Une autre merveilleuse source d'émotion, de tranquillité et de plaisir est la nature, le N de la formule RAND de Paoli, qui recommande de marcher à la campagne, de sentir le soleil et le vent, d'apprécier les couleurs de la vie végétale et animale et de respirer profondément pour se connecter avec nous-mêmes et ressentir un plus grand calme.
Pour appliquer la lettre D (sport), cette psychologue conseille de pratiquer un exercice ou un sport, de préférence en plein air et en groupe, en jouant au football, au basket-ball ou même en assistant à un événement sportif, « qui fait que les enfants et les adolescents s'amusent, crient et s'enthousiasment », explique-t-elle.

D'autres activités, fondées sur des preuves scientifiques et la formule RAND , que les mères et les pères peuvent encourager chez leurs jeunes enfants et adolescents et partager en famille, et qui génèrent de véritables liens , procurent du plaisir, atténuent l'isolement et la solitude indésirable et leur donnent un sentiment d'appartenance familiale ou sociale , sont les suivantes :
- Jeux en famille. Les jeux partagés (jeux de société, escape games maison) renforcent les liens et améliorent le développement cognitif et émotionnel.
- Activités créatives sans écran. La créativité (artisanat, écriture d'histoires, collages, construction de maquettes) réduit le stress et favorise l'autorégulation.
- Explorations de la nature. Être en contact avec la nature (randonnées, excursions, chasses au trésor en plein air ou camping) améliore l'humeur, la vigilance et le bien-être général.
- Activités culinaires partagées. Cuisiner en famille (préparation de recettes saines, concours et défis culinaires familiaux) favorise les compétences exécutives et une communication positive, selon Paoli.
- Théâtre ou jeux de rôle à la maison. Encourager le jeu symbolique (jouer une pièce de théâtre, créer des costumes et des masques, recréer une danse, jouer d'un instrument de musique ou composer une chanson ou une pièce) améliore l'empathie et la résolution des conflits.
- Routines de bien-être émotionnel.
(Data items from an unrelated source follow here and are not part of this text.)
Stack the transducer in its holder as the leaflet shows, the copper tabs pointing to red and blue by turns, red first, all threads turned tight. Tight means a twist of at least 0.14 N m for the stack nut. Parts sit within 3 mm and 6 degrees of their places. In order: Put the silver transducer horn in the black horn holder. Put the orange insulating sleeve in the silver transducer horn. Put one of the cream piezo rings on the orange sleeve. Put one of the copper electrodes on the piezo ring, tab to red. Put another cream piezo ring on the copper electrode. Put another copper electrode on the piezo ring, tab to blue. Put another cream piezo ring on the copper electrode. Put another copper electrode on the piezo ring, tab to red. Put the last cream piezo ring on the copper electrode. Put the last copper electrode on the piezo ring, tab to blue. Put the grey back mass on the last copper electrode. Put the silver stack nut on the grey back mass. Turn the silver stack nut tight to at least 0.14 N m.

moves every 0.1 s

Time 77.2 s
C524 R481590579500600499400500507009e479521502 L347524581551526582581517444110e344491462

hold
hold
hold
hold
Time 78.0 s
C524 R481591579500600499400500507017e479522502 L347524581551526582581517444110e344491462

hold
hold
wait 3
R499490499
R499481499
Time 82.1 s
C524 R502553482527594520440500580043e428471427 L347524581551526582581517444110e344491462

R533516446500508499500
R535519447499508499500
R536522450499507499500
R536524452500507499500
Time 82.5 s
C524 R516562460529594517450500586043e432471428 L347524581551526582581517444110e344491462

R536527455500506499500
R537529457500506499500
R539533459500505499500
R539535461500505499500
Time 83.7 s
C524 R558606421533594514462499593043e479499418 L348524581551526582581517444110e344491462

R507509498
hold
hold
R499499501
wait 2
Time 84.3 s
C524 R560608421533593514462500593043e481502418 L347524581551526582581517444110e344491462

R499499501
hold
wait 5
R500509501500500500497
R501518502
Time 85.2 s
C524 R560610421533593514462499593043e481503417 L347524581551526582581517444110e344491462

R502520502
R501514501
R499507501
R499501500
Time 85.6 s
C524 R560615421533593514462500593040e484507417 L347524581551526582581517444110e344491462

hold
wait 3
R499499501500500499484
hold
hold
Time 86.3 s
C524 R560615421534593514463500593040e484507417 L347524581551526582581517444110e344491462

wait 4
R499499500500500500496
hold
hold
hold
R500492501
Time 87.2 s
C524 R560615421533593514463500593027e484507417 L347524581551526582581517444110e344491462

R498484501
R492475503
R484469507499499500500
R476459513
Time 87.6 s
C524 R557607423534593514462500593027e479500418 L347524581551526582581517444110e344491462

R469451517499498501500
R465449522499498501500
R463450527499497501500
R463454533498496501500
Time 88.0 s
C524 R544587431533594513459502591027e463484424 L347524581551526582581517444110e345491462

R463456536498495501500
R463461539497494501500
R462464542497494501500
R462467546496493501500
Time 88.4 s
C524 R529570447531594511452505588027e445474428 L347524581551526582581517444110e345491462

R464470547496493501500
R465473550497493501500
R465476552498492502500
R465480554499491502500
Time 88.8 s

Selon Paoli, les pratiques de pleine conscience et de relaxation, comme la méditation guidée, le yoga pour enfants ou la respiration consciente, aident à réguler les émotions et à améliorer l'attention.
- Défis et concours familiaux. Les défis, tels que les journées ou dîners à thème, les activités sans écran , les compétitions sportives ou de talents, favorisent la motivation intrinsèque et le travail d'équipe.
- Club de lecture familial. Lire un roman chapitre par chapitre, discuter de livres ou jouer des histoires améliore le langage, l'empathie et la concentration des enfants, note le psychologue.
- Projets de construction ou de sciences à la maison. Partager des expériences scientifiques, construire des objets ou concevoir des maisons ou des ponts en famille est une expérience d'apprentissage active et concrète qui encourage l'esprit critique et la résolution de problèmes.
- Participation aux activités communautaires. L'engagement social (par le biais du bénévolat familial, des jardins communautaires ou des activités intergénérationnelles) améliore l'estime de soi et réduit les comportements antisociaux, conclut Paoli.